Big data are data sets that are rapidly generated and come from a variety of sources. Together, they create a huge array of data that can be used for analysis, forecasts, statistics, and decision-making.
The term “big data” only appeared in 2008, when Nature editor Clifford Lynch stated that the amount of information in the world was growing too fast. Until 2011, big data was only used in science and statistics. Since 2014, the world’s leading universities and IT giants – IBM, Google, and Microsoft – have been collecting and analyzing data.
Big data is a huge volume of structured and unstructured information. Big data also includes technologies that are used to collect, process data and use it in work.
Big data can include social media feeds, traffic sensors, satellite imagery, streaming audio and video streams, bank transactions, events at 22Bet Uganda, web and mobile app content, telemetry from cars and mobile devices, and financial market data.
Tech companies almost never delete collected information, because it could be worth many times more tomorrow than it was yesterday. And even today, it’s already generating billions in profits for many companies. The first versions of the Hadoop big data storage system did not even have a “Delete Data” command: no such function was intended.
As an example, Facebook. The company uses information about user behavior to recommend news, products within the social network. Knowledge about the audience increases users’ interest and motivates them to visit the social network as often as possible. As a consequence, Facebook’s profits grow.
And Google doesn’t just give search results based on keywords in a search query. It also takes into account the history of previous queries and the user’s interests.
The performance of computing systems has grown a lot in recent years. This can be seen in the graph of the growth in the number of transistors over the last 50 years.
There is no clear criterion for how much data can be called “big”. It’s a metric that is time and capacity dependent. For example, 30 years ago, a 10 MB hard drive was considered to hold a lot of data. In 2022, big data is 100-150GB.
This characteristic describes the speed of data accumulation. Two factors determine the accumulation speed:
- The rate of accumulation from a single data source. For example, a social network stores information about how many times a user opened a page on their computer or in an app on their smartphone. Information can be stored dozens of times a day.
- Data can also be collected from production equipment, which transmits important indicators about its state. This information can be generated 10-100 times per second.
- Number of data sources. For example, a social network has millions of users around the world. If we collect information on each user, the rate of accumulation will be – millions of records per second.

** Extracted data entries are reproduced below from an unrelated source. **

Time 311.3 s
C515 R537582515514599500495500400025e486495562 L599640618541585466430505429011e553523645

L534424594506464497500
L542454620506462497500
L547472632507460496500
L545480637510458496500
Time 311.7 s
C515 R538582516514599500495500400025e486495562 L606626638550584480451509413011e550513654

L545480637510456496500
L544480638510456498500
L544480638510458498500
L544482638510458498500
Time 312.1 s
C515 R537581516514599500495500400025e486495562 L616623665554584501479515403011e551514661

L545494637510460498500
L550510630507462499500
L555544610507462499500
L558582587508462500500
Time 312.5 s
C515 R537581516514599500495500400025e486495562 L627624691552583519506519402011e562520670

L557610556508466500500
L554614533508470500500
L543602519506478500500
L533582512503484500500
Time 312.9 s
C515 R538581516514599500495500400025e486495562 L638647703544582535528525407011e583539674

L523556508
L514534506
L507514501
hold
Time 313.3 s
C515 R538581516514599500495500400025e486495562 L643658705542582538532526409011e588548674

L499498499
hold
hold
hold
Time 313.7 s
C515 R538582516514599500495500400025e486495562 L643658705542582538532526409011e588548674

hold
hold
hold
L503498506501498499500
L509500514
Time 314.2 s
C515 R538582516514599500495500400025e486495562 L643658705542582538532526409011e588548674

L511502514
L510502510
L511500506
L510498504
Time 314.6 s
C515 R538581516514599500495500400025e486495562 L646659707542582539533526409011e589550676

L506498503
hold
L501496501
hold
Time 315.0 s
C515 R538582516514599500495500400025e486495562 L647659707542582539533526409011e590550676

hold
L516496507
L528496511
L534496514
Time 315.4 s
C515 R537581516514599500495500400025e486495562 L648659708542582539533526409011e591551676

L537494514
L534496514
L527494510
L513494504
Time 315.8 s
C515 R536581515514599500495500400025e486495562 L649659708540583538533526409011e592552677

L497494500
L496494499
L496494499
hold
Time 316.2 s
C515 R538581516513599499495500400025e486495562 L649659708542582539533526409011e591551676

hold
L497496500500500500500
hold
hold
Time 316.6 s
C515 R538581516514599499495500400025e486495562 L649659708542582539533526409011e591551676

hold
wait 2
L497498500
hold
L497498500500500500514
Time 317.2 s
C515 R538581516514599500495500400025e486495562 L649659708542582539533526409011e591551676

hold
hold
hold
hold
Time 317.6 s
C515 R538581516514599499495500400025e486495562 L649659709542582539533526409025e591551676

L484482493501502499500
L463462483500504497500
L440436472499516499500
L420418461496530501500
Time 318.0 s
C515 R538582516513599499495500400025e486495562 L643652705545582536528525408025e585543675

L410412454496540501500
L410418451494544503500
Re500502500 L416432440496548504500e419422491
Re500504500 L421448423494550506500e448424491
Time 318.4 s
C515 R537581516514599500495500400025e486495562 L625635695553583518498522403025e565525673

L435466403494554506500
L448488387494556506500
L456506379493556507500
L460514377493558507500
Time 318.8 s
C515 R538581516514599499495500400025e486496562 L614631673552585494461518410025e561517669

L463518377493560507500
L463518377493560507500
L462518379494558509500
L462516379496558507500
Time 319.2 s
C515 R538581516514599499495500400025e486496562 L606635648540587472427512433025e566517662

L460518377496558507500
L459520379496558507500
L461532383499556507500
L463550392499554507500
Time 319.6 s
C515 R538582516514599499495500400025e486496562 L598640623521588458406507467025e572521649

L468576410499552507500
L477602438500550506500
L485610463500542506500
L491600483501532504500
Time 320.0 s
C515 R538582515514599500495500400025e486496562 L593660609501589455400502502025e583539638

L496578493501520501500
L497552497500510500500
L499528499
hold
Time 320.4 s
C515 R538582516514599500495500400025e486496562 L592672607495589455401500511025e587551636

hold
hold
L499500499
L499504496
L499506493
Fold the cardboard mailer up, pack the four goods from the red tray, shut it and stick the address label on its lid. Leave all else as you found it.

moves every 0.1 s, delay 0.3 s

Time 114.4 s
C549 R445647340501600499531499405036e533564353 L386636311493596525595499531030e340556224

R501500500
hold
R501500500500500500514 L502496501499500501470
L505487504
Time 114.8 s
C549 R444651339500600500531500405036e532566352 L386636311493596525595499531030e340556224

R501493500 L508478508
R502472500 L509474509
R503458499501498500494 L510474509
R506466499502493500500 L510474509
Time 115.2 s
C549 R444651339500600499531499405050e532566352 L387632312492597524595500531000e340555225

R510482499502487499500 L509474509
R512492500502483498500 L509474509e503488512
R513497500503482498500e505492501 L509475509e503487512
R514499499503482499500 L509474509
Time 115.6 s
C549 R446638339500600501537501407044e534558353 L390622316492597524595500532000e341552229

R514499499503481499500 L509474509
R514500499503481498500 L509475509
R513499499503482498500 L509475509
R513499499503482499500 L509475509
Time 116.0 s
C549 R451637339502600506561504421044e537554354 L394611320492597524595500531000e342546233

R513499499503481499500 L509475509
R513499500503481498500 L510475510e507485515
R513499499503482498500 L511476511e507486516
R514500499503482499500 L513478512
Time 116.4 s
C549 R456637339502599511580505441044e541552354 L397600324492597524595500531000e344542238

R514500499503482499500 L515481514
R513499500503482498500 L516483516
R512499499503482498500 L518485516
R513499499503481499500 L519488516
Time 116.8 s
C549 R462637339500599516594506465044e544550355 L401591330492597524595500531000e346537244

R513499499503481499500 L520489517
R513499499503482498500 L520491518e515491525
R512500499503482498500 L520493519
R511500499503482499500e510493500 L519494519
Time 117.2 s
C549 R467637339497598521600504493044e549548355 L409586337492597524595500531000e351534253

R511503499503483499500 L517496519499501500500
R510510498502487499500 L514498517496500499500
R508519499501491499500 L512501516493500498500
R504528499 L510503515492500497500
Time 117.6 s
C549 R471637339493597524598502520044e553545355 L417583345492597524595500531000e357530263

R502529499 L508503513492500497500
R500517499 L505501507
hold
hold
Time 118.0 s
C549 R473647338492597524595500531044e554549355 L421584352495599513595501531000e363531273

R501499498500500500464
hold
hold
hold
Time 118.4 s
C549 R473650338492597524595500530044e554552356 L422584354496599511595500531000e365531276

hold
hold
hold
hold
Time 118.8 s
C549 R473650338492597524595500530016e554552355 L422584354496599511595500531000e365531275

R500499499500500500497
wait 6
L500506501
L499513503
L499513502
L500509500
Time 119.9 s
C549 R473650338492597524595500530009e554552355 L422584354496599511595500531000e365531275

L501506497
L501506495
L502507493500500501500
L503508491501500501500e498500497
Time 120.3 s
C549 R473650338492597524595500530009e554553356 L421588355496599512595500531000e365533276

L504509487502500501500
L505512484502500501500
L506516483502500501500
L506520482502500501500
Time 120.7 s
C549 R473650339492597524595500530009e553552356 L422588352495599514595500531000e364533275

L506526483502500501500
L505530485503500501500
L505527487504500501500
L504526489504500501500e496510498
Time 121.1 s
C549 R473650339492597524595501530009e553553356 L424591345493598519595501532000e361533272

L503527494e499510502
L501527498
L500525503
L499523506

At the same time, there can be several tens of manufacturing equipment at one plant. And the final data accumulation rate will be up to a thousand records per second.
Data can differ both in content and in the type of data: structured, weakly structured and unstructured.
To build a big data management and data analytics system, you need to understand what types of data are used:
- Structured is strictly organized data. For example, in Excel, everyone works with structured data.
- Loosely structured – this is usually what is called Internet data. This includes information obtained from social networks, or the history of visiting websites. Thus, JSON and XML have a weakly structured data format. Because of the simplicity JSON is used more often, but on the basis of XML can be built more complex data structures.
- Unstructured – data of arbitrary shape and with no predetermined shape. For example, files, each of which is unique in itself. At the same time their storage must be somehow organized.
Veracity is when the data are “correct” and consistent. That is, they can be trusted and can be analyzed and used to make business decisions.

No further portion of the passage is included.